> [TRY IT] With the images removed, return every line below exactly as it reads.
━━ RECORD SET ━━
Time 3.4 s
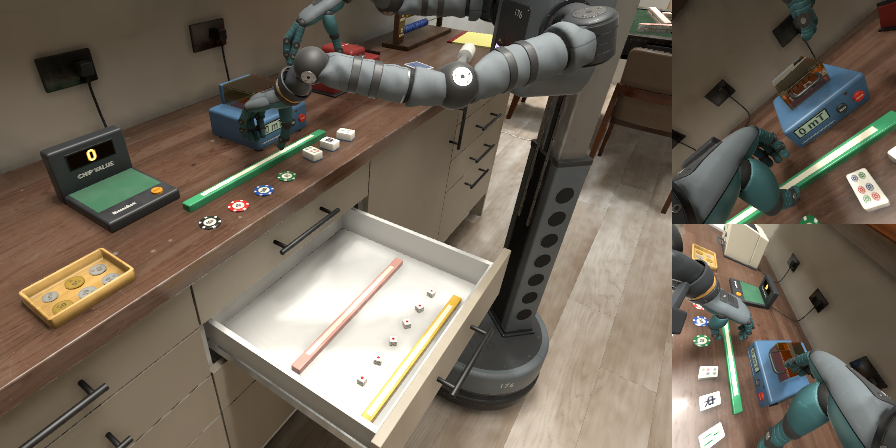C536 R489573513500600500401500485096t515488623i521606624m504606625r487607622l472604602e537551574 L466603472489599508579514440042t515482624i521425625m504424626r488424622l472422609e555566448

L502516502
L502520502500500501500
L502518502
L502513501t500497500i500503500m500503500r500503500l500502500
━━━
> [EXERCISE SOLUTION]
Time 3.4 s
C536 R489573513500600500401500485096t515488623i521606624m504606625r487607622l472604602e537551574 L466603472489599508579514440042t515482624i521425625m504424626r488424622l472422609e555566448

L502516502
L502520502500500501500
L502518502
L502513501t500497500i500503500m500503500r500503500l500502500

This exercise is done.